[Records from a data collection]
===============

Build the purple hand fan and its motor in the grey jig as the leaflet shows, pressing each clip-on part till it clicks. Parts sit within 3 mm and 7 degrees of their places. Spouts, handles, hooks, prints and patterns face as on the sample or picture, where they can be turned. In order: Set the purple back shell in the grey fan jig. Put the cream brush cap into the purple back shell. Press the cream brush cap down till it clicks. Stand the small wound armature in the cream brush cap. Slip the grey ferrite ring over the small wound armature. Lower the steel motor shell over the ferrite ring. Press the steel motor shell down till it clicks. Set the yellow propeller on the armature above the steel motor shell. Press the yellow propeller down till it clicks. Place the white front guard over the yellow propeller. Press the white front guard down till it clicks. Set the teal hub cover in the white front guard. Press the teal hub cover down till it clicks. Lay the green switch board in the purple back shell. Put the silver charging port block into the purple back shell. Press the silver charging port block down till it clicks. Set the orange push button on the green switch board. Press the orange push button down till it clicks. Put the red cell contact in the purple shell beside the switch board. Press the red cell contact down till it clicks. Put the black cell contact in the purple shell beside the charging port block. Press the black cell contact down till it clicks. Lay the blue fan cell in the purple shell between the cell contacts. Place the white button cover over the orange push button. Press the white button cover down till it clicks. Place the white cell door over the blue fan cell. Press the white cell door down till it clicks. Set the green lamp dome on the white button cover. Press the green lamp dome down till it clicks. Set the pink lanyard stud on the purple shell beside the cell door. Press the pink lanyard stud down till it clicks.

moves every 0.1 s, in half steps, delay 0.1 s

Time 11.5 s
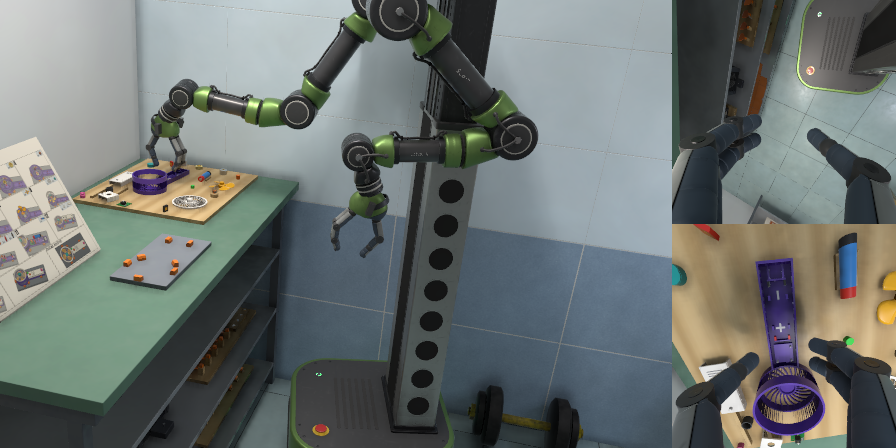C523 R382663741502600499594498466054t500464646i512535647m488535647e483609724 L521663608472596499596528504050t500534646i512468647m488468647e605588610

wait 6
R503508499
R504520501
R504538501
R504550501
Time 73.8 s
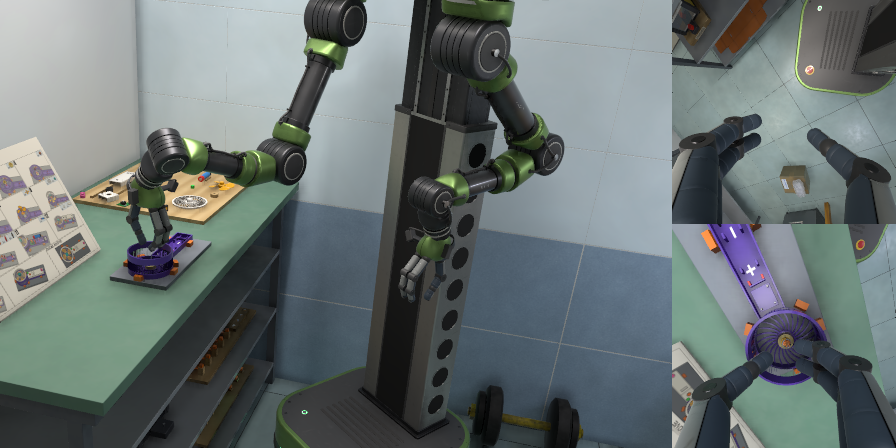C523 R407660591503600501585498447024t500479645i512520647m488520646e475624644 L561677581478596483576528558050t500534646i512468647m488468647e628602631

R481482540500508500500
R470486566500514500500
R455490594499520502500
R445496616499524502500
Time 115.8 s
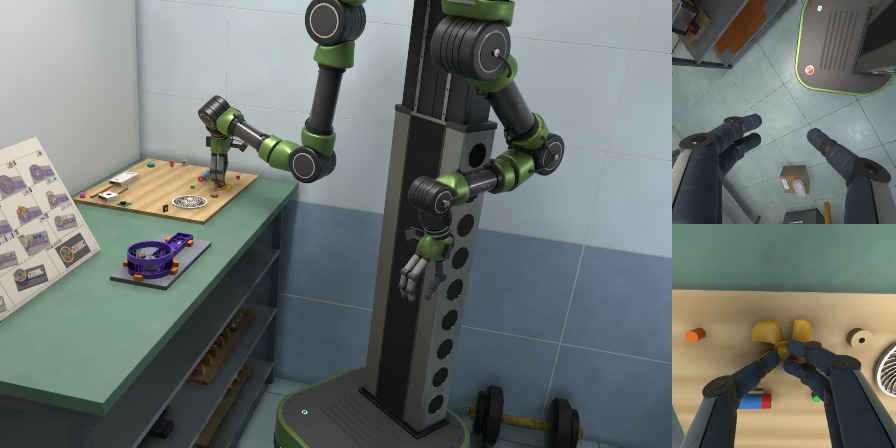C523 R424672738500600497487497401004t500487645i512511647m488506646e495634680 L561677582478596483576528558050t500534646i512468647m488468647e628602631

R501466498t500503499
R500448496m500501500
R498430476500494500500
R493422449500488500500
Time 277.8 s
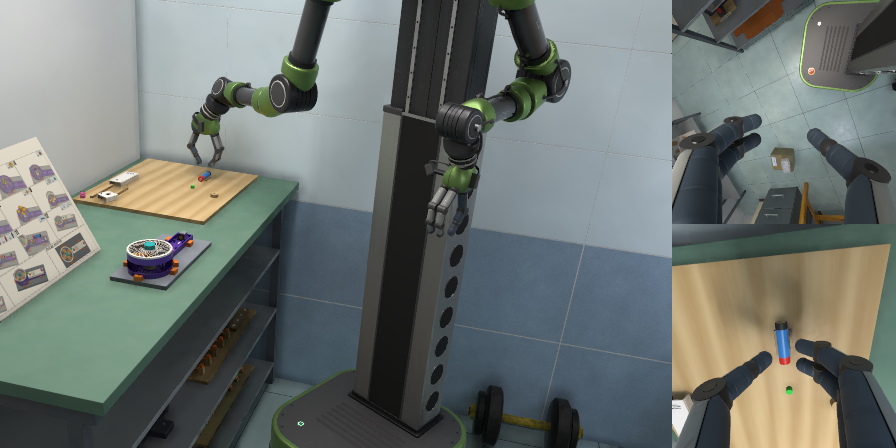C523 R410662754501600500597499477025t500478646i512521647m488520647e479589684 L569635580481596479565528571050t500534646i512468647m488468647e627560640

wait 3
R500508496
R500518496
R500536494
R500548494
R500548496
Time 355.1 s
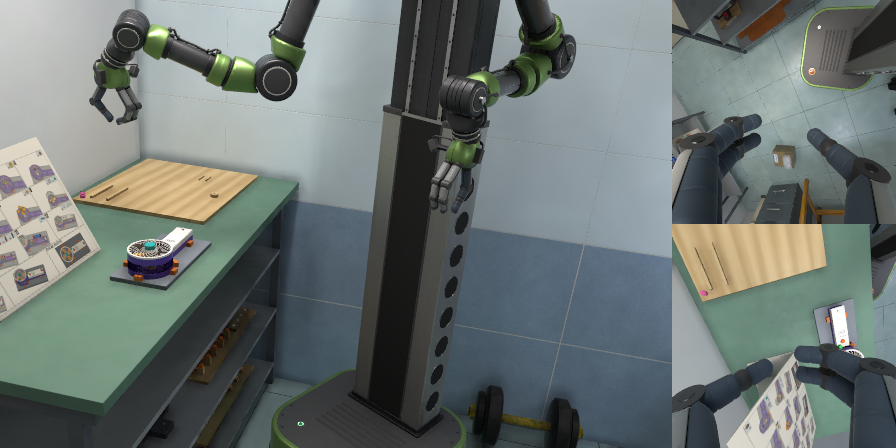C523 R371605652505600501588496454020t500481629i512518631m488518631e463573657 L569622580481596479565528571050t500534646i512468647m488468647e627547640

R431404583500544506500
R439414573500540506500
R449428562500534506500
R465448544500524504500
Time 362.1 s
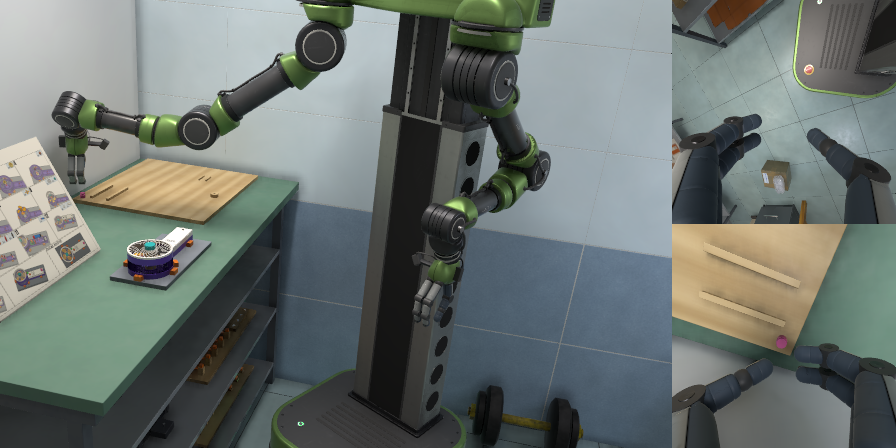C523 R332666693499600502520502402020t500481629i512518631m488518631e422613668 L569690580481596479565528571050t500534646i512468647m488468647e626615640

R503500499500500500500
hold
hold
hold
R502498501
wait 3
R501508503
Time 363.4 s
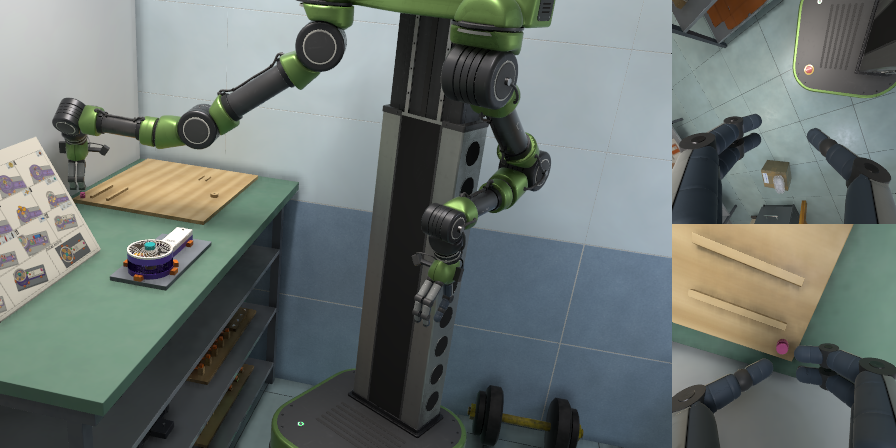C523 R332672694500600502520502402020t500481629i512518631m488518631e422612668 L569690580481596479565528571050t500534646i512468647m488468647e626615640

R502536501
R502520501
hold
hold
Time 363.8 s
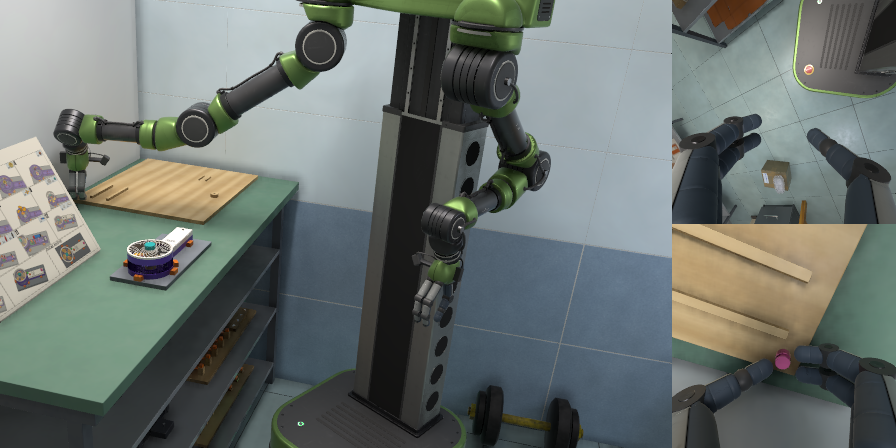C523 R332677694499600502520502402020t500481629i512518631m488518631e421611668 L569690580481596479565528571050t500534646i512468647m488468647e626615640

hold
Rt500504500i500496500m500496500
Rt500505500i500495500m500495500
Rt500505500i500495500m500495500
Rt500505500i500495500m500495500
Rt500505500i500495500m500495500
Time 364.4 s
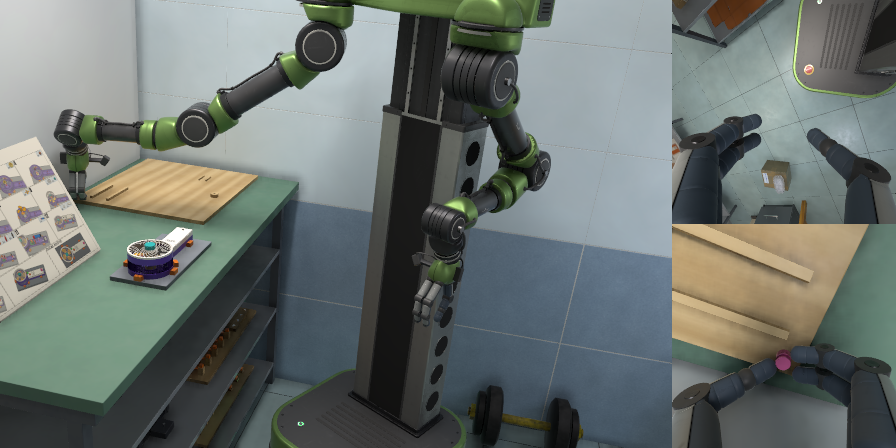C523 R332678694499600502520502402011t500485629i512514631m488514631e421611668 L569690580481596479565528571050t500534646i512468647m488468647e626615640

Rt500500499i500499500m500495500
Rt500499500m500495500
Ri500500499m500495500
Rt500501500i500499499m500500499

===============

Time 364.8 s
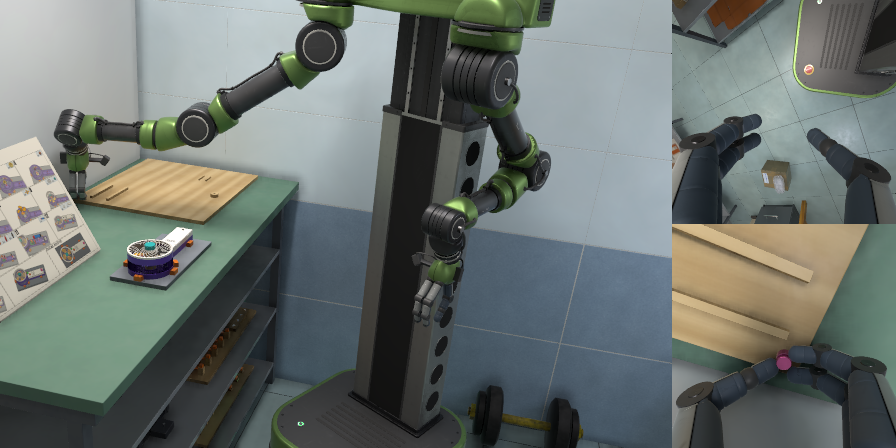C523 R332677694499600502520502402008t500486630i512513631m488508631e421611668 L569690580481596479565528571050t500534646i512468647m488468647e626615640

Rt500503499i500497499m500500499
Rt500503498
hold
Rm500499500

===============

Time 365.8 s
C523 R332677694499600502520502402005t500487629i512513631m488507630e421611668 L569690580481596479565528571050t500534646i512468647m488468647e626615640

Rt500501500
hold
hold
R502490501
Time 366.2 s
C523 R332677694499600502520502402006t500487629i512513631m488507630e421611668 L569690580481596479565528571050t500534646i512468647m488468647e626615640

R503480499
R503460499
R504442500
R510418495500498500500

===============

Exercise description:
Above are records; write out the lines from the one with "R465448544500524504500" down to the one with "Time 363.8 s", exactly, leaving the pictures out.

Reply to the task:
R465448544500524504500
Time 362.1 s
C523 R332666693499600502520502402020t500481629i512518631m488518631e422613668 L569690580481596479565528571050t500534646i512468647m488468647e626615640

R503500499500500500500
hold
hold
hold
R502498501
wait 3
R501508503
Time 363.4 s
C523 R332672694500600502520502402020t500481629i512518631m488518631e422612668 L569690580481596479565528571050t500534646i512468647m488468647e626615640

R502536501
R502520501
hold
hold
Time 363.8 s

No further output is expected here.